Dismembrance of Things Past
400-year-old head is Henri IV: scientists
An embalmed head that has passed between private collectors for more than 200 years is that of King Henri IV of France, British scientists have confirmed.
The scientists used a variety of techniques, including forensic and genetic tests, to identify the head, according to a report published Wednesday in the British Medical Journal.
The head was long believed to have belonged to Henri IV, who was assassinated in 1610 at the age of 57.
It is said to have gone missing in 1793, when revolutionaries raided French kings’ graves at the Cathedral Basilica of Saint-Denis, outside Paris.
Scientists said the head had been preserved excellently, “with all soft tissues and internal organs well conserved.”
They compared marks on the head with features seen in portraits of the king, such as a lesion above his right nostril, a piercing in his right earlobe and a stab wound in the bone above his upper lip.
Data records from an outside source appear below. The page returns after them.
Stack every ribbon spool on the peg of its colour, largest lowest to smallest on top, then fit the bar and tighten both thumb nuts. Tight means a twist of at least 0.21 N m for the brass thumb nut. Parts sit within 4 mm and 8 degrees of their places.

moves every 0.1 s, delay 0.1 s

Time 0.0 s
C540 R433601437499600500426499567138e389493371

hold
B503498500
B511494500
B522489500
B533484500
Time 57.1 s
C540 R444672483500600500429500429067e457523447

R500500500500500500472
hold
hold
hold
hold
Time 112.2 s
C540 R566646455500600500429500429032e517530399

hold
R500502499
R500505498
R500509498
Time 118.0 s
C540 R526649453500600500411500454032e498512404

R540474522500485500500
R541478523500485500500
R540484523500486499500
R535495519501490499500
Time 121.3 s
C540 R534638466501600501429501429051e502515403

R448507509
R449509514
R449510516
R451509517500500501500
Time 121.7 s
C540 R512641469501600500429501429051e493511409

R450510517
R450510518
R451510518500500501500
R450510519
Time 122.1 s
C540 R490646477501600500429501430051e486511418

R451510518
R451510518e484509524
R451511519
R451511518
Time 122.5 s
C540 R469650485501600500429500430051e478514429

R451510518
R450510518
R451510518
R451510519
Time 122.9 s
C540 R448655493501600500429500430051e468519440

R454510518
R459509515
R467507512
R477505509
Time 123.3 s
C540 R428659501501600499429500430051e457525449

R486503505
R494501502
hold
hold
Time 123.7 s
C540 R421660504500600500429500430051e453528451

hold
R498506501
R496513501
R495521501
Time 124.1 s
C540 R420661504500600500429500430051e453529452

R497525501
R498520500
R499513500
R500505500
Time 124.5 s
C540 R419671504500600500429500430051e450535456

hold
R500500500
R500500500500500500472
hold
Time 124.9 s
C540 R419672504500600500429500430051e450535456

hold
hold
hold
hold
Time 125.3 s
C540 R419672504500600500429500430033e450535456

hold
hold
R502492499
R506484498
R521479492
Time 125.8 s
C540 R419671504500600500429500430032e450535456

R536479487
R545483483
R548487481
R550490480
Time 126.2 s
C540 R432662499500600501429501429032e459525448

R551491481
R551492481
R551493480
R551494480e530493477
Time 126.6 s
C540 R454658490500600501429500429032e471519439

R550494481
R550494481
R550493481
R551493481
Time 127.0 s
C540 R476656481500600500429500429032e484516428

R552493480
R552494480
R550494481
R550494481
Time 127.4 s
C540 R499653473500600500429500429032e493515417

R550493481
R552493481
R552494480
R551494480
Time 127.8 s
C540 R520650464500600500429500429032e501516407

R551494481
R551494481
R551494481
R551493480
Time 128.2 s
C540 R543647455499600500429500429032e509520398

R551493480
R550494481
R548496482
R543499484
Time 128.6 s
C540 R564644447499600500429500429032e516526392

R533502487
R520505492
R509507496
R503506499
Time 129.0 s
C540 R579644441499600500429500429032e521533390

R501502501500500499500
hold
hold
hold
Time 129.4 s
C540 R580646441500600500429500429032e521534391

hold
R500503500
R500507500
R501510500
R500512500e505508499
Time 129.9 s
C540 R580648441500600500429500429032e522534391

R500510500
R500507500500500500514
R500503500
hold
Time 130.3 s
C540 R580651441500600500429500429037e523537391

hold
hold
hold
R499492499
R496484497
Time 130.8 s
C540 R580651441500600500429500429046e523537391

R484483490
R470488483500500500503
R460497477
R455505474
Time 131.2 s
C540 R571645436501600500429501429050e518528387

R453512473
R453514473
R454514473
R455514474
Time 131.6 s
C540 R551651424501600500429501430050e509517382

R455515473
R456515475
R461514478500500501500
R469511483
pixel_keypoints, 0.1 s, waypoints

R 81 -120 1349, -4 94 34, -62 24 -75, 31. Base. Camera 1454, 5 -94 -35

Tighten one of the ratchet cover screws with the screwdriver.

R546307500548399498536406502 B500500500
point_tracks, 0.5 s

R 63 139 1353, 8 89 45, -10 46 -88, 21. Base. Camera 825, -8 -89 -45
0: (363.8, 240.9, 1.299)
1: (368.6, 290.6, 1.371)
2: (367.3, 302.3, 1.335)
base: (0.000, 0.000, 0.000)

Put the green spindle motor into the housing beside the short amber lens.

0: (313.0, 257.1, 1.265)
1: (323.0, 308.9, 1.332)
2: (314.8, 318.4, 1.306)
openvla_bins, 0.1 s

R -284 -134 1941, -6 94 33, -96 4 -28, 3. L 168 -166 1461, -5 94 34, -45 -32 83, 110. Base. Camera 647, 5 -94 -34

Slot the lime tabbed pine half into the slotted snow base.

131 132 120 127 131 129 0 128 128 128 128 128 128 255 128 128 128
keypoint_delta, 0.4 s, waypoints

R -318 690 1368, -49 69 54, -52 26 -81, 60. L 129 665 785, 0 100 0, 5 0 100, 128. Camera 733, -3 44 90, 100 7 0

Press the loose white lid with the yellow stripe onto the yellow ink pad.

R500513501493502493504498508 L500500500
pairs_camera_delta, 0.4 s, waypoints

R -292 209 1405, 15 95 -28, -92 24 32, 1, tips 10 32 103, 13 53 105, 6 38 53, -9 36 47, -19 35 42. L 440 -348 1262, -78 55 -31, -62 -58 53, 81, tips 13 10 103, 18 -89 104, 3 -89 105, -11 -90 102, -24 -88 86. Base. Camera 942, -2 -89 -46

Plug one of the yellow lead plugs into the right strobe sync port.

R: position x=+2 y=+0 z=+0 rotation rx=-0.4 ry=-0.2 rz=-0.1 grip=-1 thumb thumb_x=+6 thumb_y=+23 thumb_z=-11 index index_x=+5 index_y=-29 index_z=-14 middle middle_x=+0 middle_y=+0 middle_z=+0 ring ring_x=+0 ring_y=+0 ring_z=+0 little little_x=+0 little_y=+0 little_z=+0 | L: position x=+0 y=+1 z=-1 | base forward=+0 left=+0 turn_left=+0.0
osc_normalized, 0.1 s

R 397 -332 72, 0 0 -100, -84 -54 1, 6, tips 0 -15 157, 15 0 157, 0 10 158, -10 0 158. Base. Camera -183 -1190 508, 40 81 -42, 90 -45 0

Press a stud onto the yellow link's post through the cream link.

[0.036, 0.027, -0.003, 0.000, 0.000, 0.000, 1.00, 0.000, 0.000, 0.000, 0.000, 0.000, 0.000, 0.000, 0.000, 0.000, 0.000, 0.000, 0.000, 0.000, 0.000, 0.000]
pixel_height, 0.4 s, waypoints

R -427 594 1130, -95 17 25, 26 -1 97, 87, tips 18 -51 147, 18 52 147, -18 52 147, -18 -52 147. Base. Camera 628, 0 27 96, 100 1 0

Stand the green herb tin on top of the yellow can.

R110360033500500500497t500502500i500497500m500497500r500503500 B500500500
Hair remnants matched the length and colour of hair Henri was known to have had at the time of his death.
Finally, scientists copied the skull digitally and found the reconstruction to be “fully consistent with all known representations of Henri IV and the plaster mould of his face made just after his death, which is conserved in the Sainte-Genevieve Library, Paris,” the report said.
His head will now be re-interred in the Basilica of Saint Denis after a national Mass and funeral next year, the BBC reported.
Reflecting on the late King’s very flexible religious principles, the Mass will be followed by a Protestant ceremony, followed by a Mass, followed by a Protestant ceremony, followed by a Mass. President Sarkozy will also be sitting shiva.
For more details on the remarkable Henri IV–in his pre-mortem state: https://finermanworks.com/your_rda_of_irony/2009/10/18/huguenot-2/
I wonder where those private collectors have been storing the head for all these years. In ice? Sorry. This is what I’m thinking.
Joan,
He was regifted repeatedly as a Chia pet.